Tenho-me mantido um pouco alheado das questões em torno do Acordo Ortográfico, pelas razões que explico em baixo, no excerto duma entrevista que me fizeram no Brasil:
«O que você acha do acordo ortográfico e da chamada lusofonia?
O acordo não me ofende nem me arrefece. Como dizia o Deleuze há que gaguejar na língua para que a língua no seu próprio interior se torne bilingue, isto é, cito-o, o multilinguismo não é apenas a posse de vários sistemas mas antes de tudo a linha de fuga ou de variação que afecta cada sistema impedindo-o de ser homogéneo. Isto que sublinho é o que me importa no manejo de uma língua, é o que sempre foi feito por alguns e é o que continuará a ser feito, e isto não há acordo que o impeça. Agora, há o aspecto político da questão e aí é claro que o acordo existe para favorecer a indústria do livro brasileira, o resto são balelas.»

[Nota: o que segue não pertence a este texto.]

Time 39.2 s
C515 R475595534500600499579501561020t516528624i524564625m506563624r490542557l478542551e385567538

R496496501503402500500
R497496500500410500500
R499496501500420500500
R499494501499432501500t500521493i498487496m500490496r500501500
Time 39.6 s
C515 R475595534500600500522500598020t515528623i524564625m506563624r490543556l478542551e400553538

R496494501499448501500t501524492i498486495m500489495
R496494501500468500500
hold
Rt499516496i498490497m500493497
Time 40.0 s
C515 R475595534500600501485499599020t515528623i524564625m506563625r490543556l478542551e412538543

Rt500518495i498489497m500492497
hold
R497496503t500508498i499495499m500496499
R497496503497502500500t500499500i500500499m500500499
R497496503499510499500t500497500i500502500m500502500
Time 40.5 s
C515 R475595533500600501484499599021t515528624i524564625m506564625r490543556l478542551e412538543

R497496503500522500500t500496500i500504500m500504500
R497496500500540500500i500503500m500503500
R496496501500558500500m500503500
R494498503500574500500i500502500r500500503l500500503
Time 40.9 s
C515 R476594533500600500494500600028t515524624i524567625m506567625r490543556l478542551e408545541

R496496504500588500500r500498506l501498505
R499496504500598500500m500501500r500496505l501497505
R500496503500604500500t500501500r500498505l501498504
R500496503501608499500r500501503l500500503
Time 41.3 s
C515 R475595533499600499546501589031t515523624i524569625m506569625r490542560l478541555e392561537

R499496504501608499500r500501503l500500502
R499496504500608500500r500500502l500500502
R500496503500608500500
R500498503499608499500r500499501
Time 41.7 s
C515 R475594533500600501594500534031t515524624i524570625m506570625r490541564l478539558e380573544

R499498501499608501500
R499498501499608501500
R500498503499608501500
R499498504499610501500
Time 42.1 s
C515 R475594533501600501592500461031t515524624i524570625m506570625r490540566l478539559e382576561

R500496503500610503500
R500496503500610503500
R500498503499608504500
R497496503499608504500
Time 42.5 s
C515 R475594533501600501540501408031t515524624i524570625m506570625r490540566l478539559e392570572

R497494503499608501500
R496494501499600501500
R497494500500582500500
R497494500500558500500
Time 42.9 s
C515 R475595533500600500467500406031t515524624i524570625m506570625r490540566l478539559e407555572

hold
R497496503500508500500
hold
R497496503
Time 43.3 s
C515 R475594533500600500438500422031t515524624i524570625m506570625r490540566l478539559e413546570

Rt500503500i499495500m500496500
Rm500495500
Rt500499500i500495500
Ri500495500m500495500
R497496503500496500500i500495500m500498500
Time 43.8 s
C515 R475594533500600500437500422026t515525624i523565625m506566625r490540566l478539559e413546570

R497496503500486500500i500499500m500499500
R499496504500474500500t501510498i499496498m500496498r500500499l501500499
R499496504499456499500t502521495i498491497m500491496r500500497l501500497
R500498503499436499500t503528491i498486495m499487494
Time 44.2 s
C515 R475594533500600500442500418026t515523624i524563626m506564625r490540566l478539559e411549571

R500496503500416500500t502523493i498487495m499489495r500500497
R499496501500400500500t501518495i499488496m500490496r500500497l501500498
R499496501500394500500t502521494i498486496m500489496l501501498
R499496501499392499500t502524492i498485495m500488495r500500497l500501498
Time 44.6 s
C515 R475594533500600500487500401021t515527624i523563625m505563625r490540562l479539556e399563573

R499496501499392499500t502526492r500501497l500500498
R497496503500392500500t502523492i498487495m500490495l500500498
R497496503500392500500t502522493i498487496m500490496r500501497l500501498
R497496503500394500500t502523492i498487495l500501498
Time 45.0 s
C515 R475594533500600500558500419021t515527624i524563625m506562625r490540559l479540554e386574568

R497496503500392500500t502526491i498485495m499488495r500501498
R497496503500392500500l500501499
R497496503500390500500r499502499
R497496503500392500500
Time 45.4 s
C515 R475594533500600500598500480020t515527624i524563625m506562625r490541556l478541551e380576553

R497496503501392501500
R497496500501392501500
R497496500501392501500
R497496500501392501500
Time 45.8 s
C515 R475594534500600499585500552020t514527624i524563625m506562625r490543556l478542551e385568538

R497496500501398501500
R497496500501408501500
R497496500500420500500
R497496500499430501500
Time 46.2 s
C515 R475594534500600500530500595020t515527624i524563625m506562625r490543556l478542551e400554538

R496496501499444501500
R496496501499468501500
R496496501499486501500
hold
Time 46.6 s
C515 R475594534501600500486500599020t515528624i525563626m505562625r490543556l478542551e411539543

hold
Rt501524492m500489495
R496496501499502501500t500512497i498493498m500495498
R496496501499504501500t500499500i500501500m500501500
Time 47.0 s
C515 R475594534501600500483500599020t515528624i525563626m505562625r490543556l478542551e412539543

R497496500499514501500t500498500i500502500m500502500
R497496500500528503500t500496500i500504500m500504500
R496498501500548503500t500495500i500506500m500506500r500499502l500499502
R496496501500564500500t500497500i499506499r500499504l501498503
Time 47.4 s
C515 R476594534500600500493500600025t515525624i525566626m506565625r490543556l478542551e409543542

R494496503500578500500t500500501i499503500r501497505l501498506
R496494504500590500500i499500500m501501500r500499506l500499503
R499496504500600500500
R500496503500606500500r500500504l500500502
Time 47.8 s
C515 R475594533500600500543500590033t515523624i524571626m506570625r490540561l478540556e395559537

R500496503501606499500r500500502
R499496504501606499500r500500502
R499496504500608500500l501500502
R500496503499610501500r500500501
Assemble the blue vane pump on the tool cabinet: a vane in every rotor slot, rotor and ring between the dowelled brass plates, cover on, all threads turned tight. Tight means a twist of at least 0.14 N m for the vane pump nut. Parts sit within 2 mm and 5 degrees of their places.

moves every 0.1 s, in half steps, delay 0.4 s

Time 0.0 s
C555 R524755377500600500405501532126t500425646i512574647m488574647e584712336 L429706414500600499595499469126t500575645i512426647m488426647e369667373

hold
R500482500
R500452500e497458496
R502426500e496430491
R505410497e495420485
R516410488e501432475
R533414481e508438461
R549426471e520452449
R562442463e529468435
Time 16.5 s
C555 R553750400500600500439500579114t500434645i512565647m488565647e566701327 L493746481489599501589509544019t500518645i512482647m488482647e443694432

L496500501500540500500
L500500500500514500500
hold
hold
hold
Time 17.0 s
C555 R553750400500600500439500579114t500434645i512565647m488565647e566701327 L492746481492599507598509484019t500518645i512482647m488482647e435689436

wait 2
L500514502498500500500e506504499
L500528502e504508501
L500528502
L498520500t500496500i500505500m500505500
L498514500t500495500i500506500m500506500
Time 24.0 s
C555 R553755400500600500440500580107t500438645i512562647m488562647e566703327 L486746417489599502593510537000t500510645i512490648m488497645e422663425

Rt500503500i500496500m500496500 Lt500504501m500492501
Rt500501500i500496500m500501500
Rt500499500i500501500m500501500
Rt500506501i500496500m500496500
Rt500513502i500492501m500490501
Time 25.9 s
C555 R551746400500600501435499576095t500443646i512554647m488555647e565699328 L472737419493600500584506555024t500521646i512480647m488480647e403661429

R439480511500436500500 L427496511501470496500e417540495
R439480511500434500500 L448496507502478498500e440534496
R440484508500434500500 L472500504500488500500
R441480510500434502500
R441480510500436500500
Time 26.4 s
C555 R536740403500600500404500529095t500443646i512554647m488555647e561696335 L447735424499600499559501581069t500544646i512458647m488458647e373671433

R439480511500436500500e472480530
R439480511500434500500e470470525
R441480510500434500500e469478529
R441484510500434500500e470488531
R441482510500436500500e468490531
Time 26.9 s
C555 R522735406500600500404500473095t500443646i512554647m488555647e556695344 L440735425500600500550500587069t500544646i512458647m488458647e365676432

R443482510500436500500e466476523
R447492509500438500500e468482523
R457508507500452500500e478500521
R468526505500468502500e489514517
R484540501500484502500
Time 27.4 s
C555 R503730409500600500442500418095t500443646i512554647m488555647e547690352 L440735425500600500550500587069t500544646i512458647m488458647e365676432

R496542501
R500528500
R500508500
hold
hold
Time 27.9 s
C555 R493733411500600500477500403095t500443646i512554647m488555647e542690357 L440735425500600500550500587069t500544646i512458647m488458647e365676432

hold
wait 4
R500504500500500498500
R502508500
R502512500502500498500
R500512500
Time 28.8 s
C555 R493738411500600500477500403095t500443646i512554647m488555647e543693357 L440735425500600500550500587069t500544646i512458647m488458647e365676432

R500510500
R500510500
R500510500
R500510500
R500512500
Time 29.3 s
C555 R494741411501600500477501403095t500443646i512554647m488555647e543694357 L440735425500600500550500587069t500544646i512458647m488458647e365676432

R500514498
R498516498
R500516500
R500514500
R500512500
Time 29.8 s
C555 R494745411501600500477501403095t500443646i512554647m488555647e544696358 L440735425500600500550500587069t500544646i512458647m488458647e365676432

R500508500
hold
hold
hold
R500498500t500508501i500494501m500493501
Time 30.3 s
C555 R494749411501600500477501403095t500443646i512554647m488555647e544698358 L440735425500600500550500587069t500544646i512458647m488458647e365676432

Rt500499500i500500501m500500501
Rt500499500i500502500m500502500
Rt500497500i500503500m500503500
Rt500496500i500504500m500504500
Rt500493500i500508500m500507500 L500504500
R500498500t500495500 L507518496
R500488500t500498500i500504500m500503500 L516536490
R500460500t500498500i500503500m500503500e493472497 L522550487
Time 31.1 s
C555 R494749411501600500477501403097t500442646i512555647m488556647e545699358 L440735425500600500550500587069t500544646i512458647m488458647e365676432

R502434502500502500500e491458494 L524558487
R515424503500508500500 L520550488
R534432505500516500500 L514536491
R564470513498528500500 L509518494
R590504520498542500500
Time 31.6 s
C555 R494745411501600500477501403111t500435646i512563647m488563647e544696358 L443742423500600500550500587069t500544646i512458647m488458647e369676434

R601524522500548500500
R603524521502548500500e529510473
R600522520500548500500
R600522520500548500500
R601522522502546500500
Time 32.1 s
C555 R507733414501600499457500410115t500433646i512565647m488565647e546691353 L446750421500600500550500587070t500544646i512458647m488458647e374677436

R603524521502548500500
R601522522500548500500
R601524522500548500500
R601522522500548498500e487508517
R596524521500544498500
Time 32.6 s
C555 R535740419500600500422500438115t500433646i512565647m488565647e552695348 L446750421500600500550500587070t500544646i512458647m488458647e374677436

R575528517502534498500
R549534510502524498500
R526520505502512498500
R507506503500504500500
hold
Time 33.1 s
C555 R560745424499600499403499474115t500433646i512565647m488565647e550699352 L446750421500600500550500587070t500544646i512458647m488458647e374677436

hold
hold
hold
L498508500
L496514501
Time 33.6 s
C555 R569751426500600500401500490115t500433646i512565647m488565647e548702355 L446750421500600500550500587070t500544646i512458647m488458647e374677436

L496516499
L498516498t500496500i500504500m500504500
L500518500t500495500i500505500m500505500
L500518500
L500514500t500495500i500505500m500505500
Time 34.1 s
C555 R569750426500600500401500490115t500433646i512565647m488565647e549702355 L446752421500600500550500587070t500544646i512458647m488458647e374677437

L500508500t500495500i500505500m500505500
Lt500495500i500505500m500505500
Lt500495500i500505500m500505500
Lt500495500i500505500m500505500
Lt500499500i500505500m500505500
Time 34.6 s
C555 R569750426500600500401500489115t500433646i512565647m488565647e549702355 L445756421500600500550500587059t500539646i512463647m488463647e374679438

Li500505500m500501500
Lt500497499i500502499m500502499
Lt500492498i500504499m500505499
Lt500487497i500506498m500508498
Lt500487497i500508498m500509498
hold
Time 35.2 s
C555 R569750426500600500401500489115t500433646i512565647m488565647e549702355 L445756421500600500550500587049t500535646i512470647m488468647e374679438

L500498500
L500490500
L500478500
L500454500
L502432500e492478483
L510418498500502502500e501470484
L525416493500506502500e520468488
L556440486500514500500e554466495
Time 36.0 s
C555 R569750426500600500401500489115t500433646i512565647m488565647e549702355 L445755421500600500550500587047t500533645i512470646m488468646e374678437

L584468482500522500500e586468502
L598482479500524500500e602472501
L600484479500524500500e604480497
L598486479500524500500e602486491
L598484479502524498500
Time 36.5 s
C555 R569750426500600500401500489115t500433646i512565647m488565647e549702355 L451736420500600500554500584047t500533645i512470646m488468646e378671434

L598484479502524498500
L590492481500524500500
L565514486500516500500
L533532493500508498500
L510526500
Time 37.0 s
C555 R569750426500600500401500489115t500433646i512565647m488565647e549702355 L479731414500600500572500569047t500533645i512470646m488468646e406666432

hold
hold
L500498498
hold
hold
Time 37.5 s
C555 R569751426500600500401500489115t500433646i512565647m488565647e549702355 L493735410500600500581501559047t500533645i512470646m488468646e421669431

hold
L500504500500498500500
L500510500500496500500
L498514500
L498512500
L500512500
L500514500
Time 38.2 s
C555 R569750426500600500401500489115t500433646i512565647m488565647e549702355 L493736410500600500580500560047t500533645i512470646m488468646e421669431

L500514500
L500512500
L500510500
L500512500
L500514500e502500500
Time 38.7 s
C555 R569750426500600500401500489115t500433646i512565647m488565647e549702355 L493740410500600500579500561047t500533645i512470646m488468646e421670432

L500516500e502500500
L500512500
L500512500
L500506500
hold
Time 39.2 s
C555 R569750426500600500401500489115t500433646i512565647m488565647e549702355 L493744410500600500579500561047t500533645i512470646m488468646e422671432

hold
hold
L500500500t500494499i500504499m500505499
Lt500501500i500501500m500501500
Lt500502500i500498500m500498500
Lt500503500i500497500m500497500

Mas agora, por via da Julieta Duarte, li um artigo de Hermínio Castro e fiquei convencido de que até pelo adestramento da língua nas possibilidades do palato - malabarismo estético de que não nos devemos alhear - há todas as conveniências em mantermos o nosso arcaísmo.
Não nos convém nada confundir o ovo estrelado e o pinto.
Não nos convém nada confundir o ovo estrelado e o pinto.
POR ISSO ADIRO RESOLUTAMENTE AO NÃO AO ACORDO AUTOGRÁFICO e estarei disponível para o que os meus amigos quiserem em termos de militância.
E produzo já o primeiro slogan de combate:
«FODER É EM SI MESMO A CONSOANTE
MUDA QUE BATE AS VOGAIS EM CASTELO!»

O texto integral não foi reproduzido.